Sweden expels a Rwandan diplomat for spying on political refugees.
Feb 16th, 2012 | By Amani Tuyishime | Category: News, Top newsLast Wednesday, 8 February the Swedish authorities expelled Evode Mudaheranwa, the Rwandan embassy’s second highest-ranking official for ‘spying’ on political refugees.The diplomat was given 48 hours to leave the Swedish territory.
According to insiders, this expulsion may be linked to the disappearance last month of a Rwandan journalist, Jean Bosco Gasasira, editor of the online newspaper Umuvugizi , who lives in Sweden.
A week after the expulsion, Gasasira reappeared from his hiding place claiming he had been sick and was hiding because he feard for his life. He told the BBC that the swedish police helped him hiding and that without their help, he would be dead at that time.
It is not the first time that Rwandan diplomats are linked to espionage and other obscure activities towards exiled critics of president Paul Kagame. In May 1998, Seth Sendashonga, former member of the ruling party RPF, and first post-genocide Interior Minister, was shot dead in Kenya.
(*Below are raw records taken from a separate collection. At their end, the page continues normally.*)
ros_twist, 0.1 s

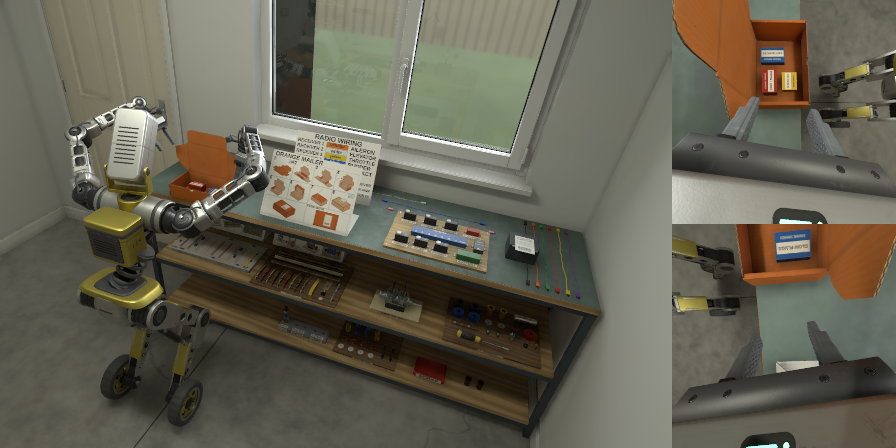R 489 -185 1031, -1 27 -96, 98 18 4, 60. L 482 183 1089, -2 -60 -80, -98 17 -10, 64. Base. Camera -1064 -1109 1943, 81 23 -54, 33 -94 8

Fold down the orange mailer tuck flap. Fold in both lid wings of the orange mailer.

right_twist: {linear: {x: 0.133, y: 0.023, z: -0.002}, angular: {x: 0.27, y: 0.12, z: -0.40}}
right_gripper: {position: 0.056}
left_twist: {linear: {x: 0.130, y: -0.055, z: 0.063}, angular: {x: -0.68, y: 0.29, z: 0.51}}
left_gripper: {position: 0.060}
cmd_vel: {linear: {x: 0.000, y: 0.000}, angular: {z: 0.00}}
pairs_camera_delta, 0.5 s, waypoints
Sendashonga had survived the first assassination attempt in 1996, about which a Rwandan diplomat in Nairobi, Francis Mugabo, was accused of carrying out on behalf of Kigali. Suspected by the Kenyan authorities of involvement in the attack, Francis Mugabo was detained for a while then released without trial, under pressure from the Rwandan government.
In its call for an inquiry into assassination of Rwandan opposition leader, Amnesty International stated: “We believe Seth Sendashonga’s assassination is likely to be directly connected to his frequent criticisms and denunciations of human rights violations by the current government and security forces in Rwanda – and to his profile as one of the few, credible peaceful political opposition figures to have emerged since 1995”.
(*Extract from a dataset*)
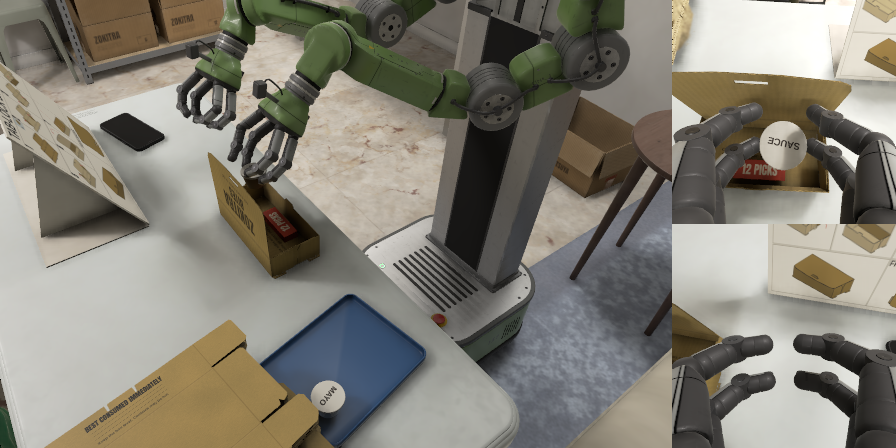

In 2010, Jean Pierre Bizimana, then ambassador of Rwanda to the Netherlands, refused to return to Rwanda for the 2010 ambassadors’ retreat in Kigali and instead sought political asylum in the Republic of Ireland. According to some sources, he feared of getting arrested once in Kigali allegedly for failing to help assassins sent by Kigali to kill the opposition leader, Mrs. Victoire Ingabire Umuhoza, shortly before her return to Rwanda in January 2010 to register her political party, FDU-INKINGI, and contest the 2010 presidential election.
In April 2011, it was reported that the British intelligence service MI5 warned Mr. Ernest Rwamucyo, the Rwandan High Commissioner in London, to halt an alleged campaign of harassment against critics of his country’s government. The London Metropolitan police went on warning two Rwandan exiles living in London that they were facing an “imminent threat” of assassination at the hands of the Rwandan government.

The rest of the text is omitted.